What is the biggest mistake people make when choosing a bank for an HSA?
The biggest mistake is focusing only on the savings account interest rate without considering investment options and fees. HSA interest rates are typically low, often between 0.01% and 0.20% APY. If your goal is long-term growth for retirement healthcare costs, you need a bank that offers low-cost investment options with a low or no minimum cash balance requirement.
How do I know if my HDHP is HSA-eligible for 2026?
Your health plan documents must state it is an HSA-eligible HDHP. For 2026, the IRS sets minimum deductibles and maximum out-of-pocket limits. The plan must have a deductible of at least $1,700 for self-only coverage or $3,400 for family coverage. The maximum out-of-pocket expenses (including deductibles, copays, and coinsurance) cannot exceed $8,500 for self-only or $17,000 for family coverage.
Can I invest my HSA funds through a bank?

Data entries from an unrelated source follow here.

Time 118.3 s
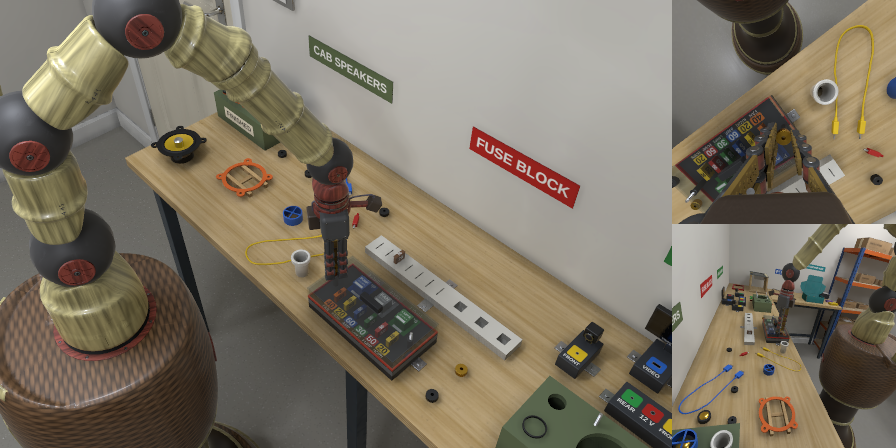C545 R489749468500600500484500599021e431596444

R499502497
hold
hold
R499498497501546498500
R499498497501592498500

Yes, many banks that offer HSA accounts also provide an investment option. However, there is often a minimum cash balance you must keep in the savings portion before you can invest the rest. For example, some providers require $1,000 or $2,000 to remain in cash. Fidelity is a notable exception with no minimum balance to start investing. It's critical to ask about this threshold, the investment menu (e.g.

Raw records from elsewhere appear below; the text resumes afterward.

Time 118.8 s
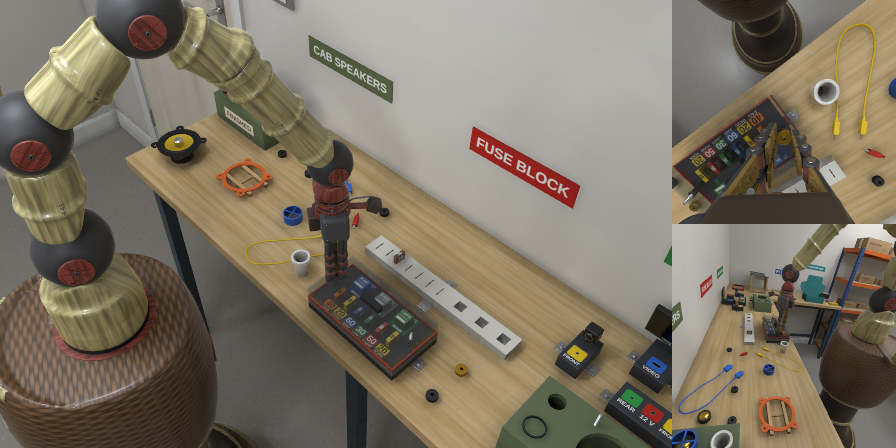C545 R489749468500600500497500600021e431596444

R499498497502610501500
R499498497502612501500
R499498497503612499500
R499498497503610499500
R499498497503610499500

What happens to my HSA if I change jobs or lose my HDHP coverage?
Your HSA remains yours. It is a portable account, not tied to your employer. If you leave your job, you keep the account and the funds. However, you can only make new contributions if you are currently covered by an HSA-eligible HDHP. If you switch to a non-HDHP plan, you can no longer contribute, but you can still use the existing funds for qualified medical expenses.
Are there fees for using an HSA debit card or making withdrawals?
Fees vary significantly by provider. Some banks charge per-transaction fees for using the debit card or for checks. Others may charge for excessive withdrawals. Many modern HSA providers, aiming for a seamless user experience, do not charge for debit card use. Always review the fee schedule for transaction fees, paper statement fees (Bank of Colorado charges $5 monthly for paper statements), and wire transfer fees. These small fees can add up and detract from the account's tax benefits.
Should I choose my employer's designated HSA bank or my own?
It depends on the quality of your employer's chosen bank and whether they contribute on your behalf. If your employer makes contributions to your HSA, those funds will typically go into their designated account. You may want to use that account to receive those funds easily. However, you are free to open a separate personal HSA at any bank you prefer.
What's the difference between an HSA and an FSA?
An HSA is owned by you, portable, and funds roll over year to year indefinitely. It requires an HDHP to contribute. An FSA (Flexible Spending Account) is typically employer-sponsored, often has a 'use-it-or-lose-it' rule with limited carryover, and does not require an HDHP. You cannot contribute to both a general-purpose FSA and an HSA in the same year. This is a major point of confusion for W-2 employees.